Michael Kirby

Personal information
- Born: February 20, 1925
- Died: May 25, 2002 (aged 77)

Figure skating career
- Country: Canada

Medal record
Representing Canada
Fours' Figure skating
North American Championships
| Silver medal – second place | 1941 Philadelphia | Fours |

= Michael Kirby (figure skater) =

Canadian figure skater

Michael J.R. Kirby (February 20, 1925 – May 25, 2002 in Laguna Niguel, CA) was a Canadian figure skater who competed in men's singles, and was also an actor. Later was an ice rink owner and skating coach.

==Childhood and youth==
As a child he suffered from rheumatic fever and started ice-skating for physical therapy. When he turned 16, he became a Canadian national champion.
He won the silver medal at the 1941 North American Championships and then won the gold medal at the Canadian Figure Skating Championships in 1942 before turning professional and joining the Ice Follies in 1943. He also competed in fours with Therese McCarthy, Virginia Wilson, and Donald Gilchrist in 1941 and 1942.

==Career==
===Acting===
In the later 1940s, Kirby moved to Hollywood and signed a contract with MGM. He appeared in several movies including Keep Your Powder Dry (1945) with Lana Turner, and Summer Holiday (filmed in 1946, released in 1948) as Mickey Rooney's older brother.

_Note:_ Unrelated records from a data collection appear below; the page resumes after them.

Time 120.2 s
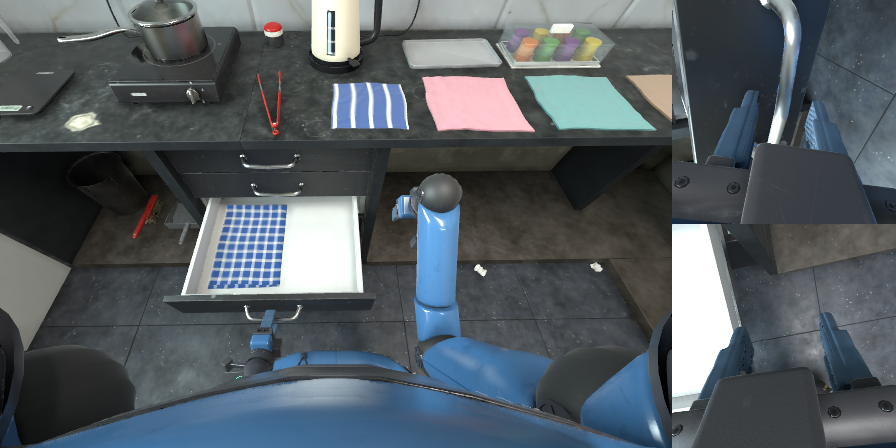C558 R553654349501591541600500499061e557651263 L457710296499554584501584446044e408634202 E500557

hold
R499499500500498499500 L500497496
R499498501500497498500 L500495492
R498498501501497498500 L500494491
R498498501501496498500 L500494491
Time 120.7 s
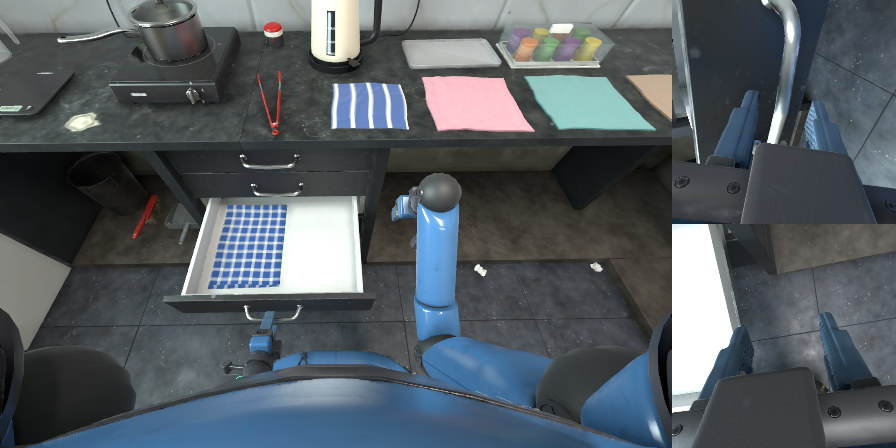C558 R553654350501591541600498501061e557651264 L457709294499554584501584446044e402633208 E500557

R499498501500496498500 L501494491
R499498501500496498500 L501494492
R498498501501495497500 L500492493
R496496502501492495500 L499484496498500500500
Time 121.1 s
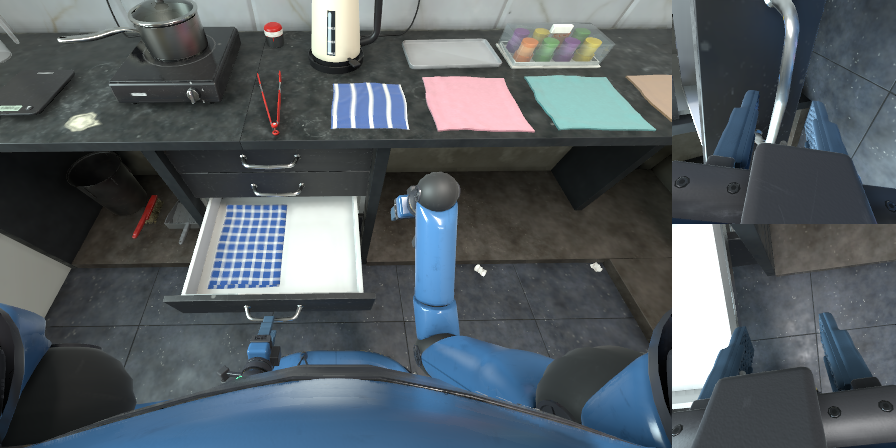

Kirby was skating in a West Los Angeles ice rink in 1947 when the manager asked him to skate with the rink's owner, Sonja Henie. He then skated with her, and she asked him to work with her in her film The Countess of Monte Cristo (1948). He also joined Sonja's Hollywood Ice Review, which went to Europe and England.

After The Countess of Monte Cristo, he did not appear in another role until the 1970s, and he continued acting until his final role in Mythic Warriors: Guardians of the Legend.

===Skating===
Kirby relocated to Chicago in the 1948 from Newport Beach and established a chain of instructional ice skating rinks. He opened his first ice skating studio in River Forest, in a former garage near Lake Street and Harlem Avenue. As a coach, his pupils included Ronnie Robertson (who he also outed in a book Figure Skating to Fancy Skating) and Dick Button. In 1959, he was a founder of the Ice Rink Section, Illinois Recreation Association (which later became the Ice Skating Institute). He was the organization's first president. In 1962, he helped Eunice Kennedy Shriver with the Special Olympics. Kirby left Chicago about 1972 to help Ice Capades build up to 40 rinks around the world, including one in Saudi Arabia. In 1975, due to the downturn in ice-skating, most of Kirby's ice studios closed.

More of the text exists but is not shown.